Loxus
Member
I've been saying this for awhile. These DRAM manufacturers are trying to cash out on the AI demand due to the fact that they can over charge the AI hyperscalers wyh HBM. And what's funny is HBM was first created for consumer GPUs.It's both. In the end it's about the margin. GPUs had a ridiculous margin priced in from the get go which caught a lot of the bullshit so far but the RAM crisis was just one hit too many.
If you are limited by parts or production capabilities you choose the most profitable path which is AI hardware.
And of course this doesn't change the fact that the ridiculous price increases for RAM and parts in general hit everyone, including Sony which has to compete with the likes of Nvidia for parts and production capacity now. With the current prices and price trajectories and the leaked specs 700 bucks wouldn't be doable without heavy subsidies and there's no reason for that when you have no competition.
Even some journalists are beginning see figure it out.
AI memory crunch forces DRAM market into 'hourly pricing' model, report claims — small and medium-sized businesses fighting for survival
All this raises a question about what happens next if enough SMEs exit the market because they can't afford the premiums. If smaller buyers collectively pull back, tight capacity could soon become oversupply, potentially exposing the shortage as "illusory," says DigiTimes.
And I don't understand why you believe Sony can't secure RAM when they are currently doing it with the PS5. They are surely in the 100 top-tier buyers.
The report describes a market now split between roughly 100 top-tier buyers with the leverage to secure supply and more than 190,000 small and mid-size enterprises fighting over what remains.

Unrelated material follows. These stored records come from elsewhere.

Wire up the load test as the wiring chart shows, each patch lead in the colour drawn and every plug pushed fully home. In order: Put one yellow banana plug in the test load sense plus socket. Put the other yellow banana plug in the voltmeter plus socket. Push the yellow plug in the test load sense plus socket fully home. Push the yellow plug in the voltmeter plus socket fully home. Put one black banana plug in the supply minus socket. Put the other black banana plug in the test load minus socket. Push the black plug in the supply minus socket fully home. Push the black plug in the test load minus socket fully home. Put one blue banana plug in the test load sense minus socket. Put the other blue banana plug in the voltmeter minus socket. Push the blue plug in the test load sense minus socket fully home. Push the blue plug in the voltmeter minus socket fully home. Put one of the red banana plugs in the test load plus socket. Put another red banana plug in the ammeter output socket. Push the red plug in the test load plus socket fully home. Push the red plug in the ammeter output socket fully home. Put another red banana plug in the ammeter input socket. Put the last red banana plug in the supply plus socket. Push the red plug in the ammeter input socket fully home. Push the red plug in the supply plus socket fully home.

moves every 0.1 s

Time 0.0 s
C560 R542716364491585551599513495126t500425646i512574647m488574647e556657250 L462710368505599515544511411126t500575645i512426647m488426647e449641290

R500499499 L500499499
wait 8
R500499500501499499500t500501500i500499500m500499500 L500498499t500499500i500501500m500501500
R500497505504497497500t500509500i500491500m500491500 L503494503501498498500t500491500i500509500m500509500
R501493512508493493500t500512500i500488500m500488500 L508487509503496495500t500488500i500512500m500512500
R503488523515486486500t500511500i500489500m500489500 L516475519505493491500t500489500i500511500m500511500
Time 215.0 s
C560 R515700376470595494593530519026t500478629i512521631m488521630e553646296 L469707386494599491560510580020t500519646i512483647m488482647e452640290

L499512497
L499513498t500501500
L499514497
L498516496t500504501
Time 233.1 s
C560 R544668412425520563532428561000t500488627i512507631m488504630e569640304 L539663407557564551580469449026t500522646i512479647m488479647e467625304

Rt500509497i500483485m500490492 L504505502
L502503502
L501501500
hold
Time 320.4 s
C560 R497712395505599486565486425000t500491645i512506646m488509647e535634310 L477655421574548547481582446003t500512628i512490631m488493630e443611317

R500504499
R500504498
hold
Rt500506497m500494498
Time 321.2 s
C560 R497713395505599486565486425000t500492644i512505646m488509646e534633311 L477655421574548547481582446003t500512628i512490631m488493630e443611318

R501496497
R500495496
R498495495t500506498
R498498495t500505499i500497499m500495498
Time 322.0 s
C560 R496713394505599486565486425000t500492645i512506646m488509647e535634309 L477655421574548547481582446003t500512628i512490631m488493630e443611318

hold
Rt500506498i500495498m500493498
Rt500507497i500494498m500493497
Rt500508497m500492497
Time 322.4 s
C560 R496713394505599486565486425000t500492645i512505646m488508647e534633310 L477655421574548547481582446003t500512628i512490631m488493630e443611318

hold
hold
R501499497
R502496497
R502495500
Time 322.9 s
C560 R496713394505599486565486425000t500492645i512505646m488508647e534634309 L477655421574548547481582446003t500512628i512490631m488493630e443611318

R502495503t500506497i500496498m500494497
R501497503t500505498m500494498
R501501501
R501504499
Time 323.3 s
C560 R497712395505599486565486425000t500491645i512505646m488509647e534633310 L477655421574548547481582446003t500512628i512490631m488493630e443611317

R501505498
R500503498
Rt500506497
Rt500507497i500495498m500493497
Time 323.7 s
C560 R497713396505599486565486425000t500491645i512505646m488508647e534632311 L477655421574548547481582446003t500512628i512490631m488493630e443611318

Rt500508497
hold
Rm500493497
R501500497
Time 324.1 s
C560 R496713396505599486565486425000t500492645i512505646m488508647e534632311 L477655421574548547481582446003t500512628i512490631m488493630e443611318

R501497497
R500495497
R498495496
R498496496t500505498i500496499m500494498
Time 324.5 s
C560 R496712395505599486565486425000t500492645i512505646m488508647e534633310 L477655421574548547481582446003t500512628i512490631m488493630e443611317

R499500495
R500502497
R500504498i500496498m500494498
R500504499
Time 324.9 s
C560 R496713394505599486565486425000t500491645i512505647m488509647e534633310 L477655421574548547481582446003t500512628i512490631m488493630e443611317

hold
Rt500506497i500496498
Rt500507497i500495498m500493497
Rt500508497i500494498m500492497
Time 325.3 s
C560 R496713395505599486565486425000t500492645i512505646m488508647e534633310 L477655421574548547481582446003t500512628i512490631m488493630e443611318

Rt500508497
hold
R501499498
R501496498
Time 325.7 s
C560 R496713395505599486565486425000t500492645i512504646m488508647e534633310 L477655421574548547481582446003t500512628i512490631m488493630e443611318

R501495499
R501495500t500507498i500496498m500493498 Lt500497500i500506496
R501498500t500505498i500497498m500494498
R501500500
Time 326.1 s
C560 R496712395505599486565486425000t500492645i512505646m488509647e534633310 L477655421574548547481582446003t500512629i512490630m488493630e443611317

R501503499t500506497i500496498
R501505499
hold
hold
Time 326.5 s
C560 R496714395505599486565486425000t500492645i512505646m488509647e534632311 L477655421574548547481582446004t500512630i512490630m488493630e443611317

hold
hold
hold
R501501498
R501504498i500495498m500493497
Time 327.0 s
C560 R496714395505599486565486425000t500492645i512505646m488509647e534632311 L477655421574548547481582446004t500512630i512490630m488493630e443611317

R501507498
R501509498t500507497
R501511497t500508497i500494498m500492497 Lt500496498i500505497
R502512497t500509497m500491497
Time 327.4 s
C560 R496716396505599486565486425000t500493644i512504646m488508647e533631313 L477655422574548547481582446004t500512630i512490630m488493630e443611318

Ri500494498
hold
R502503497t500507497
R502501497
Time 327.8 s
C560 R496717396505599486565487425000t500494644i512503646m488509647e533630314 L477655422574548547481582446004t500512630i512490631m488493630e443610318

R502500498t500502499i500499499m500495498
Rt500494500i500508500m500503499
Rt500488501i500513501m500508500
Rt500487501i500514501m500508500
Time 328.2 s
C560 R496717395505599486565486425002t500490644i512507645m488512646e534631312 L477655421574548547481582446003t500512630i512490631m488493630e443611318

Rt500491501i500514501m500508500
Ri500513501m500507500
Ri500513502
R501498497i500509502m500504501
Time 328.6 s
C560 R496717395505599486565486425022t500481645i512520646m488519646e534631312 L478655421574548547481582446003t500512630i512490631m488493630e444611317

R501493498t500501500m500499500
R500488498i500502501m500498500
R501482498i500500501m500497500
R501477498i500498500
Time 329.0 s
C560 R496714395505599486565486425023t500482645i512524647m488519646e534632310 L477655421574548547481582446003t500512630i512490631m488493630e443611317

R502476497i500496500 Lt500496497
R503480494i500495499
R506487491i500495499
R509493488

The report says that cloud service providers, leading automakers, and smartphone giants Apple and Samsung hold enough financial clout to resist price hikes and maintain priority allocation from memory manufacturers. Samsung, SK hynix, and Micron cannot afford to jeopardize those relationships, so these large customers get served first, while also increasingly requiring prepayment or cash transactions before confirming orders — terms that smaller firms with little bargaining power will struggle with.